Yet even on Monday nights, when his sushi bar becomes a discounted roll circus, Hamamura enjoys what he does, as he always has. Some people have a job and a hobby, but for him, ice sculpting and food are his hobbies. He hopes to do them until his body stops working. And there are always glimmers of light: the man eating solo at the end of the bar, quietly requesting more nigiri; the table of co-workers erupting with delight when a sushi-loaded ship arrives at their table; and Hamamura’s ability to retain his artistic license and use it, as with the crappie he caught the day before, which he fries, pickles and plates before silently sliding it my way.

photo by greg rannells

CHAPTER 5
Where there is Water

Hamamura grew up smelling the Sea of Japan in the city of Hagi in the Yamaguchi prefecture. As a child, he was at the water’s edge every day, either fishing or daydreaming about one day captaining a great ocean liner. But in junior high, he was told he was partially colorblind and would never steer any such ship. Around that time, cruise boats were starting to arrive in the ports of Japan. Young Hamamura watched TV commercials for the ships, which always featured decadent buffets complete with elaborate ice carvings. It was then that he decided his next profession. As a chef, he could work on a cruise boat and travel the world.

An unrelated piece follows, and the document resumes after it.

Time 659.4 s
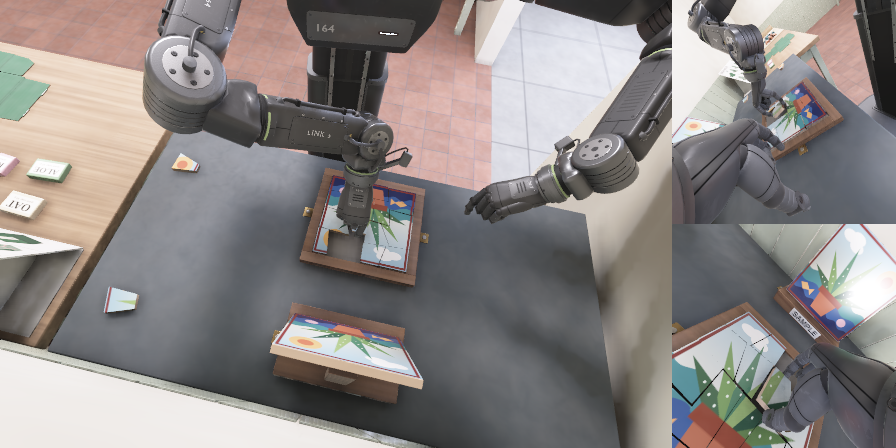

By the time he graduated from culinary school, Japan’s cruise industry had all but vanished. Eventually his cooking did bring him across water, but nowhere near an ocean. So Hamamura has found solace in the next best thing: Sometimes for a weekend, and sometimes just for an afternoon, he drives an hour south to a lake owned by a friend, who like many, started as a customer.

Although he is often in the company of family and friends, at some point during his visit, Hamamura finds a moment to paddle out to the middle of the lake in the canoe he fashioned by hand. With only room for himself, his fishing pole and his tackle box, he will throw out his line and, eventually, rest his head back and fall asleep.